So have we found a bottom in gold? Following last week’s plunge to around US$1320/oz, the gold price is now up to around US$1,470/oz, for a gain of US$150/oz. And the gold miners rallied strongly in the US on Wednesday night (as they are in Australia today), suggesting we may have seen an end to the capitulation selling.
And there was plenty of capitulating going on. On Tuesday, we asked a friend who works for a fund manager about a certain gold stock – mid pummelling. There were huge trading volumes going through the stock…the selling looked like pure capitulation. He responded that they were selling that day too. The reason? There is only so much pain you can take.

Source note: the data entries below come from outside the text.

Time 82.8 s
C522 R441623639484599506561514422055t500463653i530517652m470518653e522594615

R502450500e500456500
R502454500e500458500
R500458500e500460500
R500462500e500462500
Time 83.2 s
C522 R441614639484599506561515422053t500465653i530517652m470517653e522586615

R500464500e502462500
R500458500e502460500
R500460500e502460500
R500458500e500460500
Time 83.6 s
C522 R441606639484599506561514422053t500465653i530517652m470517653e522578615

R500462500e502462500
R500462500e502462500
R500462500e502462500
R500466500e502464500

We could be wrong, but Tuesday and Wednesday seemed like the point of maximum pain for many gold stock owners. When you see the price fall day after day, it conditions you to think that it will keep falling. You think everyone must know something you don’t. No one wants to be the patsy at the table. You think that maybe your stocks will go bust and you’ll lose everything. So you sell, just for the psychological relief and to ease the pain. Fundamentals don’t really come into it.

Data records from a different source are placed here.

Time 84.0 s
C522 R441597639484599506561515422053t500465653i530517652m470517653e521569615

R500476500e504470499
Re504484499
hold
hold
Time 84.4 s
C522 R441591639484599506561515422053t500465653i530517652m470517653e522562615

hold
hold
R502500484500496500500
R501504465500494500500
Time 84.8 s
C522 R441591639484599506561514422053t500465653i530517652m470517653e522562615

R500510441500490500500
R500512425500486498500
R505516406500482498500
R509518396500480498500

What makes matters so acute for Australian gold miners is that they are amongst the highest cost producers in the world. When the price tanked last week, it rendered quite a few gold producers uneconomic. At such low gold prices, they were unprofitable. So if you thought low prices were here to stay, it made sense to dump the stocks.
But the recent rally could signal that the low price of recent weeks is an aberration. The high cost gold producers may just hang on and begin to generate profits as the price rebounds. For all the selling of these stocks in the past few weeks there was a whole lot of buying…the buyers clearly think low prices ARE an aberration.

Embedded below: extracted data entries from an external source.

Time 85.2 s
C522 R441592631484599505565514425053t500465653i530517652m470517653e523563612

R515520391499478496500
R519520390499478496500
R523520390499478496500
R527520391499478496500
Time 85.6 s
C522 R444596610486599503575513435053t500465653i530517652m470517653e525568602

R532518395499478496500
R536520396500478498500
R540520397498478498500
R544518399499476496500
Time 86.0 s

The big meme in the gold market lately has been the apparent ‘disconnect’ between the paper price of gold and the physical price. All around the world we’ve heard reports of huge demand for physical gold brought about by the price collapse as determined in the gold futures market (aka, the paper gold price).
We consider this a very bullish development, but don’t be caught out by some of the extreme commentary that seems to suggest there’s little physical gold left in the world. For example, we’ve heard stories of huge premiums on certain coins as evidence of physical scarcity. But it’s just a function of the limited production capacity of mints around the world.
When you have demand over a couple of days that you normally see in a few months, of course mints and coin dealers will run out of inventory. So don’t be fooled into buying physical at a huge premium. Or as the Perth mint’s Bron Sucheki writes over at his Goldchat Blog, ‘Chill Out Dudes’.
Of far more interest to us is what’s happening at the big end of the gold market. This is where gold moves IN SIZE…and the moves are certainly mysterious.
For example, in just the past four days, COMEX gold inventory declined by 10%. Since the start of February inventories are down by more than 25%. That’s interesting news to say the least.
There are two types of gold inventory, ‘registered’ and ‘eligible’. Registered gold is available for delivery to the owner of a futures contract. Eligible gold is gold held by the bullions banks on behalf of clients for safekeeping.
Both levels are in decline. As of 24 April, there were 2.174 million ounces of registered gold and 5.817 million ounces of eligible gold. But eligible gold inventories have taken the brunt of the falls, suggesting clients no longer see the western bullions banks as safe guardians of their gold. Notably, JP Morgan’s vault of eligible gold is nearly empty, with just 141,500 ounces left.
Meanwhile, over at GLD, the world’s largest gold ETF, you’re seeing inventories fall too. Since the start of April, the trust has offloaded 127 tonnes of gold. The consensus view is that as the price falls, investors sell and gold leaves the trust.
But that’s not how it works. Investors sell shares in the trust, not the gold itself. Only ‘Authorised Participants’ (the bullion banks) can take gold from the trust, by redeeming baskets of shares.
Given the huge demand for physical gold recently, it is perhaps not surprising that bullion banks are using GLD inventory to augment supply. 127 tonnes of physical in a few weeks is huge. Where is it all going?
There’s a stark difference between the gold ETF, GLD, and the major silver ETF, SLV. Even though the silver price has crashed harder than gold, the SLV has actually ADDED tonnes to its inventory. So no selling at all, despite the price plunge.
You can twist this story any way you want. It could be bullish for silver because no one is selling physical (even though the ETF does not give you legal ownership of physical) or it could be bullish for gold because it’s a sign of strong physical demand for gold, not paper claims to it via a western bank run ETF.
Either way, it’s all an intriguing mystery. This precious metals story still has a long way to run. But last week’s price action was telling in that we think a few major global players showed their hand. It’s a stretch, and against historical precedence, but we think the patsy in all this could be the western bullion banks. When you hold a lot of paper and a dwindling supply of the real stuff, you’re certainly not coming from a position of strength.